I expanded on previous results that had shown that for any k there exists a complete graph that is k Class-0. I then moved to studying the 2 pebbling property (2pp) which seems to play a central role in the field of pebbling. I also looked at the complexity of finding the pebbling number of a graph and have attempted to look into finding a formula for a higher bound for the pebbling number of a graph.

Week 3

Gene helped us decide on a project which we can definitely make progress on over the course of the summer. We are looking at a specific graph of size 6, diameter 2 and girth 3. It's semi regularity and high symmetry make it an excellent model for future generalizations. We are going to attempt to show that this graph multiplied by itself follows Graham's Conjecture.

Week 4

We have determined that the pebbling number of the given graph is 7. Therefore the pebbling number of the product must be less than or equal to 49. Since it is a rather large graph, size 36, any straight forward approach has failed. It is not at all obvious how to proceed or how one can pebble such a large graph. Perhaps only working on general principles would be easier.

Week 5

We have made great progress in proving the pebbling number of the graph is less than or equal to 49. We found a sufficient condition which seems a lot easier to prove, namely that the product of our original graph and the complete graph on three vertices has a 2 pebbling number of less than or equal to 25.

Week 6

This problem has proved to be difficult. However, we have made some prograss by working on cases. We have split the graph into two pieces and are looking at when pebbles are in either piece.
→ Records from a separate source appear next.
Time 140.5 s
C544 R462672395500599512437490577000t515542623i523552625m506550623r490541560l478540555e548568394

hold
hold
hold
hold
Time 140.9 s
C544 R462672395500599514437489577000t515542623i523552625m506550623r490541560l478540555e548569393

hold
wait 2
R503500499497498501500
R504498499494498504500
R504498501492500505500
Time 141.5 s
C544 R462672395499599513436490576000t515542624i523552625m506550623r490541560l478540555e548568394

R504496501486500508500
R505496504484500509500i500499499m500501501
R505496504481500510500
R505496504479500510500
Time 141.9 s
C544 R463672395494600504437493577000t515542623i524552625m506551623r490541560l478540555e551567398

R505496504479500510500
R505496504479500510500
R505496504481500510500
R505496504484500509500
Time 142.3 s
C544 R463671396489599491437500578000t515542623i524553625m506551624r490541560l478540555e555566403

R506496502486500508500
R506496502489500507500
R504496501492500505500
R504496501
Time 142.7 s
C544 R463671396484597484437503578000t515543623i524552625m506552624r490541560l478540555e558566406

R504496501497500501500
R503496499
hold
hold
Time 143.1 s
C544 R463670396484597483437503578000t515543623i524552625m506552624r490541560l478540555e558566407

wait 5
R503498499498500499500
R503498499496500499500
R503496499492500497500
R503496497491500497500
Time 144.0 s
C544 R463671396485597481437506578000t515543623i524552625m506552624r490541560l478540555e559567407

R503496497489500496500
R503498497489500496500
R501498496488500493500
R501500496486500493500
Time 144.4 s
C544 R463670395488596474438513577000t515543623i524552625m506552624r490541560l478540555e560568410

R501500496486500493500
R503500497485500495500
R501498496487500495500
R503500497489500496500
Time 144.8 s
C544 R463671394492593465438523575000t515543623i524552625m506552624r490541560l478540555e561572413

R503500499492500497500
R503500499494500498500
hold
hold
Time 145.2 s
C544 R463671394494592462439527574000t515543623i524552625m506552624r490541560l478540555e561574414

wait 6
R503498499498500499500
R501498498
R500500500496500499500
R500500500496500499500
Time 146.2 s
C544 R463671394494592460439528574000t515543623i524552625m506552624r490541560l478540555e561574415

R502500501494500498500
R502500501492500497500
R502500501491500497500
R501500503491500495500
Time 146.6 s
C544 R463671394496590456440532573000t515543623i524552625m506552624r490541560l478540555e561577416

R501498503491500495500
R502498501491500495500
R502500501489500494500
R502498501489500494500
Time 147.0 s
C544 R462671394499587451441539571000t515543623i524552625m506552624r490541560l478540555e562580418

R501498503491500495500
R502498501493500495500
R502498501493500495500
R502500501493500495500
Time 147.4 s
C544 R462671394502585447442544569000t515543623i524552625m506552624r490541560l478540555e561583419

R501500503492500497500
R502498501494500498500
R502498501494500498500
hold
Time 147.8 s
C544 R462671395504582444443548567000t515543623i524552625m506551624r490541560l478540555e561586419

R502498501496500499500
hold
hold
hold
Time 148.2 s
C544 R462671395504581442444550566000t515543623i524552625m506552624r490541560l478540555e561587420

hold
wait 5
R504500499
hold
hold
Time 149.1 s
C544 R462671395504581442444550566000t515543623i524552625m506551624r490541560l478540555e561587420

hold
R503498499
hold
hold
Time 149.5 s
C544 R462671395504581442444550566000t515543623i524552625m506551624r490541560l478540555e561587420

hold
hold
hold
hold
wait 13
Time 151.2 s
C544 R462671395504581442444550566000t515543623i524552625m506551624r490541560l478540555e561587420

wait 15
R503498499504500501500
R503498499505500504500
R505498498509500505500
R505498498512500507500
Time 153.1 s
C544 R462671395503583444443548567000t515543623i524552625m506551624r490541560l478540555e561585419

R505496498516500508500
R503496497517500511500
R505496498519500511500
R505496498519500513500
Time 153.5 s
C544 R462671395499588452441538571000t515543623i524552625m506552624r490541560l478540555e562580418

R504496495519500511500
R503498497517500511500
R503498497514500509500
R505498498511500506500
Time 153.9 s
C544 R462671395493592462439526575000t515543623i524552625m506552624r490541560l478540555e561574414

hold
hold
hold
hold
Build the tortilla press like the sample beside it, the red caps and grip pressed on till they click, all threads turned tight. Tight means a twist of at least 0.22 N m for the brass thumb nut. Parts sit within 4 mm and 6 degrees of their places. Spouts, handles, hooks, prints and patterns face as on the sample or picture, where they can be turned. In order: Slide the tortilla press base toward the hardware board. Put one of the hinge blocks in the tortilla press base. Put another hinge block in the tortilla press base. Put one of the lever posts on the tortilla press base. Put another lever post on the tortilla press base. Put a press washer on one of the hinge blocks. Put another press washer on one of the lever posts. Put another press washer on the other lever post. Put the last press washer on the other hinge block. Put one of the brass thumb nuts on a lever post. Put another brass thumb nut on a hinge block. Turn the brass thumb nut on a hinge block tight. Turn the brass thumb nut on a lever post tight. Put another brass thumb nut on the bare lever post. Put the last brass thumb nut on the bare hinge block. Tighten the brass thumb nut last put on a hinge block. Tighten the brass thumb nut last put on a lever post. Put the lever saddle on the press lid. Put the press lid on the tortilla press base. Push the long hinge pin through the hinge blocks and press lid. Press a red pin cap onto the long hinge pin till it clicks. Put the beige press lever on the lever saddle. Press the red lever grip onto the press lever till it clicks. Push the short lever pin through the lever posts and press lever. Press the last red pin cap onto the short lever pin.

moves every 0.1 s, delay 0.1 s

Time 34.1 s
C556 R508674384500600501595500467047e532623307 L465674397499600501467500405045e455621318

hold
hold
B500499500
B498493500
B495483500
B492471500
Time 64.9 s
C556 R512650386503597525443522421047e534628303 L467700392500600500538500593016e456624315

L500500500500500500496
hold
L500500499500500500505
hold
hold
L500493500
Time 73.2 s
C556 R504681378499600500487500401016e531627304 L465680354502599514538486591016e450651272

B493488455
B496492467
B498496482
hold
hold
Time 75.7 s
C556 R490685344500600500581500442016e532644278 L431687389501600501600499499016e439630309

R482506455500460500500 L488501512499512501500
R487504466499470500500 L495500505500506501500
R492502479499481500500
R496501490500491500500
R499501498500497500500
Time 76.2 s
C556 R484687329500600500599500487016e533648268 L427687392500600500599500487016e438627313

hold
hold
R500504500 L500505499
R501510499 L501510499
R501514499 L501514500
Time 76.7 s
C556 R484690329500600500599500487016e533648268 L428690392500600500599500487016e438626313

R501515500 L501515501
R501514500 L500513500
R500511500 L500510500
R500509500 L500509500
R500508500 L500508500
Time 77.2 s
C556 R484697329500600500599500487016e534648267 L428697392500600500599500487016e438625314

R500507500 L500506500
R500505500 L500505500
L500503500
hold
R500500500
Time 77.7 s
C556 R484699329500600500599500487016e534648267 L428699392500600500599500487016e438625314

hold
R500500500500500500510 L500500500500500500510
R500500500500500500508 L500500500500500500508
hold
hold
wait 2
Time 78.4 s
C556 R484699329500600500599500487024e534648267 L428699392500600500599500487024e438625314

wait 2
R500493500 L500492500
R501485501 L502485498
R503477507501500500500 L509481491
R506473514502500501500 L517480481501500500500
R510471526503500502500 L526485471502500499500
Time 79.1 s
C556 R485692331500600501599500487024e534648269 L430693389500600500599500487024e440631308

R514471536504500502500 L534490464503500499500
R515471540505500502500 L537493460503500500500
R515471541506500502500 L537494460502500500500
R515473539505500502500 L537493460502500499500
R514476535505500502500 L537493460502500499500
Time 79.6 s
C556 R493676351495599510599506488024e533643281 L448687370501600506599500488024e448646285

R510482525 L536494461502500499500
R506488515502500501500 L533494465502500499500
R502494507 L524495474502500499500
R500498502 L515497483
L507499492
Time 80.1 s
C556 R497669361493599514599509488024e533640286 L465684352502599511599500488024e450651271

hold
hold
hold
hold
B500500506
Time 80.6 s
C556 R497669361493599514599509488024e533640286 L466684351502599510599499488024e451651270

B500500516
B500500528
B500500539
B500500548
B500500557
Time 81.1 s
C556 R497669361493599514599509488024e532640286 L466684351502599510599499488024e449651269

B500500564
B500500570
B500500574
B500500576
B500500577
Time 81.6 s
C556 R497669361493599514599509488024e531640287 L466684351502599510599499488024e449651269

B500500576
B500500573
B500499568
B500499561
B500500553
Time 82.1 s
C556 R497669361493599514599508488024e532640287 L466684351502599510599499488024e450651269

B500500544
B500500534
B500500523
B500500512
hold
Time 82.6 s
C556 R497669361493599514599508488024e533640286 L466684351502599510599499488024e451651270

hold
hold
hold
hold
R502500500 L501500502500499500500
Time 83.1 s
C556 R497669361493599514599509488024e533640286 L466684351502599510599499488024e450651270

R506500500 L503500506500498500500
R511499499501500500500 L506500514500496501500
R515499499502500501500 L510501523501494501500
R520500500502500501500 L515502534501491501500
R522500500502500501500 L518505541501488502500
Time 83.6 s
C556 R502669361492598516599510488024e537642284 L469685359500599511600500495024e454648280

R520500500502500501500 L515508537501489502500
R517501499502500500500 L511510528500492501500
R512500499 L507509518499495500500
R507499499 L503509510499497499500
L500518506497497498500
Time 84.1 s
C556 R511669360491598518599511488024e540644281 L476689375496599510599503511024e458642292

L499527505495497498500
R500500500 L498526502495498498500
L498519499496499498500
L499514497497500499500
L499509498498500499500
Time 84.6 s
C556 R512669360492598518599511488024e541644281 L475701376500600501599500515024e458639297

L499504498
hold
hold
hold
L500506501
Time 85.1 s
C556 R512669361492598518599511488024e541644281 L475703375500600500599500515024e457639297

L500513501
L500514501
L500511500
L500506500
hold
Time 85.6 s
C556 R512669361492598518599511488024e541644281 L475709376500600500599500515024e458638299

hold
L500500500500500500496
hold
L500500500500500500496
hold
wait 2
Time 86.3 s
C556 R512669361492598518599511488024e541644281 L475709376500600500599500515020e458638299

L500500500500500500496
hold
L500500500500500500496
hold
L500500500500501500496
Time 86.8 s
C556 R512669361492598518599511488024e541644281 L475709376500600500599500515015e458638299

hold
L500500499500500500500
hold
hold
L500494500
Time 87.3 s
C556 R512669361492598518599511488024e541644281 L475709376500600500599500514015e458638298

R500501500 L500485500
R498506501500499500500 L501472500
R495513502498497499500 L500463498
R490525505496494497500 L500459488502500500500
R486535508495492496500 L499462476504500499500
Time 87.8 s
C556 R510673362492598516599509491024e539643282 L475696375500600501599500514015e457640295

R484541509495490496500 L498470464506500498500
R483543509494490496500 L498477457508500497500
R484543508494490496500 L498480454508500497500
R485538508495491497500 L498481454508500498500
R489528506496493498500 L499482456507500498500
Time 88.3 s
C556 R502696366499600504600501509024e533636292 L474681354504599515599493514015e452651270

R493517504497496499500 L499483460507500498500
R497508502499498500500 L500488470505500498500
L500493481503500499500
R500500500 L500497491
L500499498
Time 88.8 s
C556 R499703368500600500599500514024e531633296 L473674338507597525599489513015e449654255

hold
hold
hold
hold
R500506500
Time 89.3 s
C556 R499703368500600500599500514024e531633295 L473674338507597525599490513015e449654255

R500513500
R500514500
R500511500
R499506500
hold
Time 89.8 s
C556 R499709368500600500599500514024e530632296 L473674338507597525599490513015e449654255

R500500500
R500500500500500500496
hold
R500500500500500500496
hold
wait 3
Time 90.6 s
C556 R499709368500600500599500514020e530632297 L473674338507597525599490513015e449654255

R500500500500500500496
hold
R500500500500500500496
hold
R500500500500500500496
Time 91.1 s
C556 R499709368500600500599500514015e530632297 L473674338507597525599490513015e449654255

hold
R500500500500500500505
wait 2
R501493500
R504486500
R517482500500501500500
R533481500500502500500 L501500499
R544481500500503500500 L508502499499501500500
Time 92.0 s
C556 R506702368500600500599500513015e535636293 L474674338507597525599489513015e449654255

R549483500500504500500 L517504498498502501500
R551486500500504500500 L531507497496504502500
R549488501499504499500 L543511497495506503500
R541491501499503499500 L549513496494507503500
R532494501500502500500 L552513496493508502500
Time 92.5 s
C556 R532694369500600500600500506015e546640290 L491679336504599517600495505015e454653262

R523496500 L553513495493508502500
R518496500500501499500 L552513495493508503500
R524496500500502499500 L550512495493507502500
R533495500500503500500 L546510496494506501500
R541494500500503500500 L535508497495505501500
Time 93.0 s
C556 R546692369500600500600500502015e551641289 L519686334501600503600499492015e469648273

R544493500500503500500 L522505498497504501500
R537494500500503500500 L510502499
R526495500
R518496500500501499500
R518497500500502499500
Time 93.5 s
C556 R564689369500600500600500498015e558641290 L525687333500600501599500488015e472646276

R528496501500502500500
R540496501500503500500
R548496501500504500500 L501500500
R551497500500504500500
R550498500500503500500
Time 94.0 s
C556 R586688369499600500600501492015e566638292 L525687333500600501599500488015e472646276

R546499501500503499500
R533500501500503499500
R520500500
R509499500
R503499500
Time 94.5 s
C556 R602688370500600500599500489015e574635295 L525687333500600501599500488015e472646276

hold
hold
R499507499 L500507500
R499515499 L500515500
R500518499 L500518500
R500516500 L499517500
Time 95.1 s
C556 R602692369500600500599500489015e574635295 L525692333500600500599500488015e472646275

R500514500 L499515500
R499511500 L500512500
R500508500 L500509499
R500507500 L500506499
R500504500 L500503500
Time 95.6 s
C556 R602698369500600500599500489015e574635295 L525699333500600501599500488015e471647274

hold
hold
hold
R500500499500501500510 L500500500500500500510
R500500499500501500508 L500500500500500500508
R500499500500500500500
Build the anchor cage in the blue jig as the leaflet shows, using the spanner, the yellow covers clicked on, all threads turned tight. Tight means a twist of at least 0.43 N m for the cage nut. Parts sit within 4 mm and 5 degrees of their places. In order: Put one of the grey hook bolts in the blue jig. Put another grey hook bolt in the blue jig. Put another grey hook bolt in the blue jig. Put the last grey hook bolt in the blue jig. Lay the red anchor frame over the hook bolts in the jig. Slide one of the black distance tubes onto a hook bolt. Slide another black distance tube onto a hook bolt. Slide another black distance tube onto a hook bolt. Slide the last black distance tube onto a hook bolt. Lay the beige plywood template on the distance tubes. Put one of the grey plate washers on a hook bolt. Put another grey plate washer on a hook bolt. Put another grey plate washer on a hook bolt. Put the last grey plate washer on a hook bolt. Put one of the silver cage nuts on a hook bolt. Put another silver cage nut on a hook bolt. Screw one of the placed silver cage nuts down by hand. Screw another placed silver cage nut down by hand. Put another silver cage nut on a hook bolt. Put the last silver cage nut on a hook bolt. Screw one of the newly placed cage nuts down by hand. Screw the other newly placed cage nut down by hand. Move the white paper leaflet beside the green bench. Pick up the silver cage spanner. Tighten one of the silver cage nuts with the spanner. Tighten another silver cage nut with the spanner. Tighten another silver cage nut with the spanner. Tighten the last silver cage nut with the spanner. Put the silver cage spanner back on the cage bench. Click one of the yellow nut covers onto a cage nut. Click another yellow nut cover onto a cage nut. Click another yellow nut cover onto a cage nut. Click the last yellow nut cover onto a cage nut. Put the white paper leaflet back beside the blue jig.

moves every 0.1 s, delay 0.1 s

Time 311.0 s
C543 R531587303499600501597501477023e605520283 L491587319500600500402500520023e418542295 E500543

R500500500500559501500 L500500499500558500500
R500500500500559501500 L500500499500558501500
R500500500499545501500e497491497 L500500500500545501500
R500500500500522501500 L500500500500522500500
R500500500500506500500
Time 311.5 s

Out of the 25 cases we have easily verified 20.

Week 7

We have continued working and with help from Gene we have solved 3 more cases. However, the last two cases seem to be near impossible. I have formulated many ideas on how to pebble these, but they all fail. I am starting to think there may not be a general way of pebbling these cases. Still every arrangement we try is solvable. I am confident our original hypothesis is correct, but whether it can be verified with this approach I am unsure.

Week 8

We have continued trying to solve these 2 cases, but with little success. To be honest this last week was filled with many goodbyes and I didn't get as much work done as I had hoped. Overall I think it was a good summer and I made a lot of good work on my project. I have several new questions which I hope to work on in the future as well as continuing this one.